Маркус кашлянул. Дважды.
– Делами.
– Какими делами?
– Разными. – Он чувствовал себя ужасно и попытался сгладить неловкость: – У нас с Дэниелом есть кое-какие планы.
Гонория явно обиделась. У нее задрожала нижняя губа, и на сей раз Маркус точно знал, что это не притворство.
– Мне очень жаль, – добавил он.
Ему страшно не хотелось огорчать ее. Но Боже милостивый, чаепитие! Где это видано, чтобы двенадцатилетний мальчик пожелал принять участие в подобного рода мероприятии.
С куклами.
Маркуса передернуло.
Гонория резко повернулась к брату, и ее лицо покраснело от злости.
– Это ты заставил его отказаться.
– Я не произнес ни слова, – ответил Дэниел.
– Ненавижу тебя, – прошептала Гонория. – Ненавижу вас обоих. – Она внезапно перешла на крик: – Я вас ненавижу! Особенно тебя, Маркус! Я тебя по-настоящему ненавижу!
После этого она со всех ног побежала к дому. А поскольку ножки у нее были худые и маленькие, то бежала она, откровенно говоря, не очень быстро. Маркус и Дэниел молча стояли и смотрели ей вслед.
Она была уже у самого дома, когда Дэниел кивнул и сказал:
– Она тебя ненавидит. Теперь ты полноправный член семьи.

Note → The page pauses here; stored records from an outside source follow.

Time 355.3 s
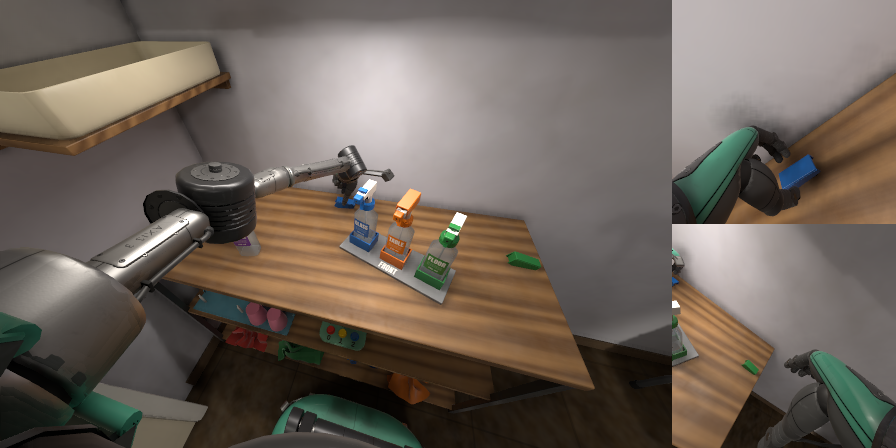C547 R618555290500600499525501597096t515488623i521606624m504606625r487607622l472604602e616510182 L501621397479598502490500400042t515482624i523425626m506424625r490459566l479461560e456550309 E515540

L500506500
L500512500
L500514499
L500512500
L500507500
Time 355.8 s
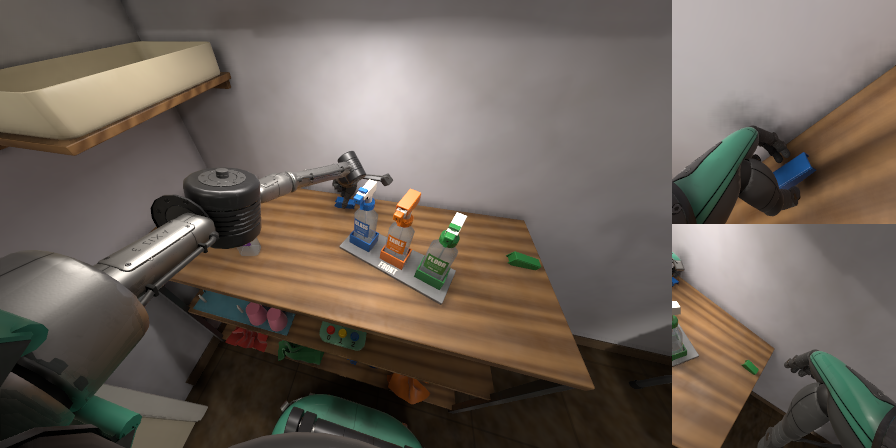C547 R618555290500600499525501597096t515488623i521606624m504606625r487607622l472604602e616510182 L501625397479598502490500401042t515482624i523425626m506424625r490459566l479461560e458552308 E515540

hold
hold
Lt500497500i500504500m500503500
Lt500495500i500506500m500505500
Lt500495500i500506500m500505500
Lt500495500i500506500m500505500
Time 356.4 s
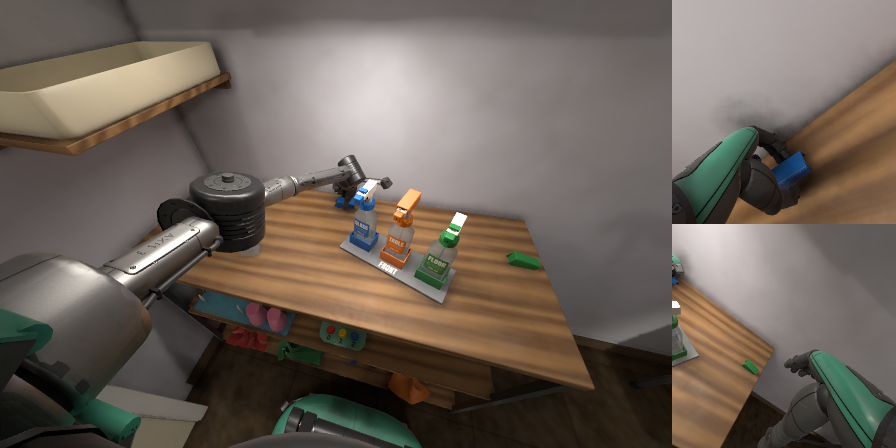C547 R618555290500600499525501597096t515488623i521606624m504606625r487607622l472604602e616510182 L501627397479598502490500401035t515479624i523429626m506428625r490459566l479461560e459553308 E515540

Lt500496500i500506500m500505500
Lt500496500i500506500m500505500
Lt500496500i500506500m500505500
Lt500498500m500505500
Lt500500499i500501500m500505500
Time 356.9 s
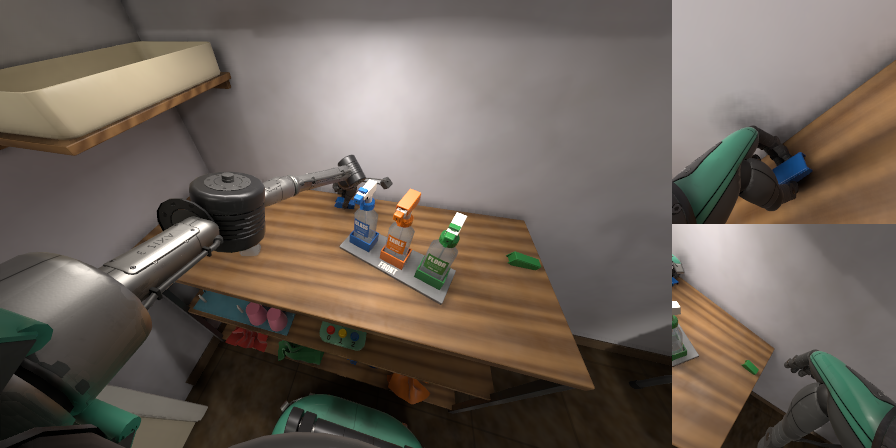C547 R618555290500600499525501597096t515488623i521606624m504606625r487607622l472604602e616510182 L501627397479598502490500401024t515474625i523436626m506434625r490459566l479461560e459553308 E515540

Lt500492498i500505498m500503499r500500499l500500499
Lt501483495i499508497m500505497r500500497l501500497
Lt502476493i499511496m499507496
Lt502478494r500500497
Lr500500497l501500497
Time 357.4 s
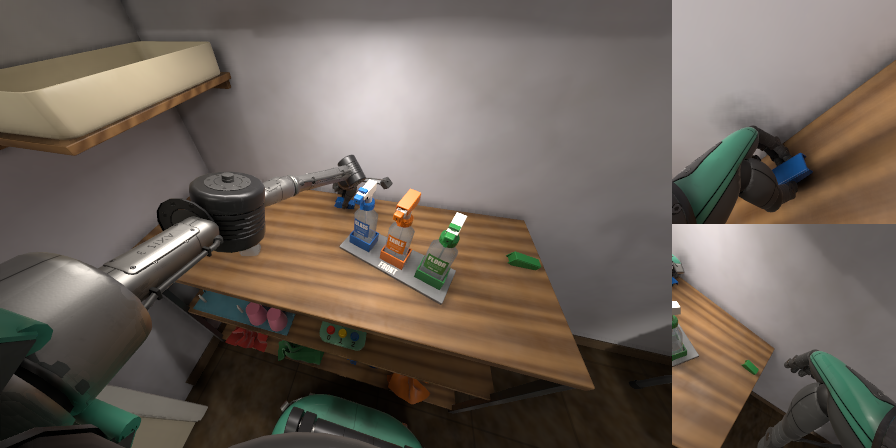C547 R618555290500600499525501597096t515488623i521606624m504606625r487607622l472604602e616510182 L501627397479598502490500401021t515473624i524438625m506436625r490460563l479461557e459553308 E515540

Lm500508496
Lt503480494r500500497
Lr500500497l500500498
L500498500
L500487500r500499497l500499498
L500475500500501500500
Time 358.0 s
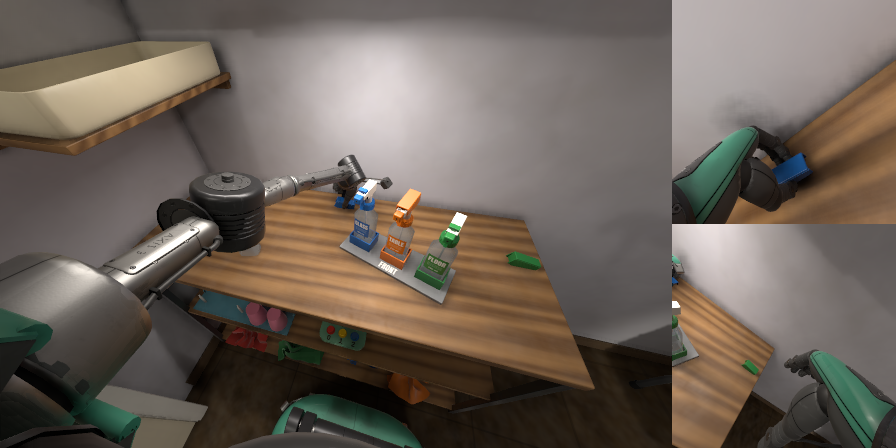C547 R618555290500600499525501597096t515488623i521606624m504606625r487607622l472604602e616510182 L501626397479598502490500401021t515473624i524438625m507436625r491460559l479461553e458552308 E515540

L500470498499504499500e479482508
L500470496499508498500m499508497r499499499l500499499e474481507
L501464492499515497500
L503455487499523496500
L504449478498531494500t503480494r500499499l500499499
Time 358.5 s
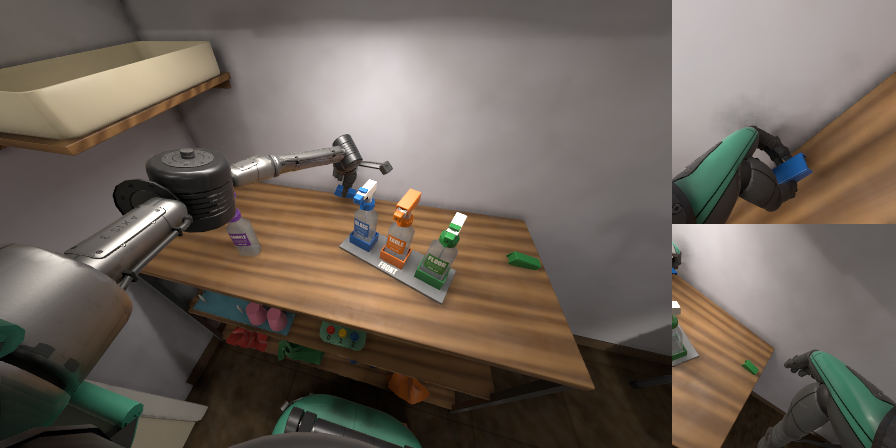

Так оно и вышло. Он был членом их семьи с той самой минуты и до весны 1821 года, когда все рухнуло. Из-за Дэниела.
Март 1824 года
Кембридж, Англия
Леди Гонория Смайт-Смит пребывала в отчаянии.
Ей отчаянно надоела плохая погода, отчаянно хотелось замуж и – она с тоской посмотрела на свои загубленные голубые туфли – отчаянно требовалась новая пара обуви.
Усевшись на каменную скамью рядом с заведением, где, судя по вывеске, некий мистер Хиллефорд продавал «табак для взыскательных джентльменов», она прижалась к стене, отчаянно (опять это кошмарное слово!) пытаясь целиком уместиться под навесом. Дождь лил как из ведра. Не капал, не шел, не моросил, а именно лил. Лил немилосердно.
Если бы с небес грянул трубный глас и возвестил о новом всемирном потопе, она бы не сильно удивилась.
Однако трубного гласа пока не было, а вот зловоние было. Гонория терпеть не могла запах сигар, но запах плесени нравился ей еще меньше. А у мистера Хиллефорда с его табаком для джентльменов, не заботившихся о белизне зубов, по фасаду здания стелилась подозрительная черная субстанция, источавшая гнуснейший аромат.
Кем надо быть, чтобы отправиться за приятными покупками и оказаться в столь плачевном положении? Ответ напрашивался сам собой. Из всей компании только Гонория, одна-одинешенька, умудрилась попасть под дождь, в считанные секунды превратившийся в ливень. Остальные благополучно наслаждались теплом и уютом в расположенной на другой стороне улицы галантерейной лавке мисс Пиластер «Тысяча модных мелочей». Там предлагались роскошные товары самого изящного свойства и пахло куда лучше, чем у мистера Хиллефорда.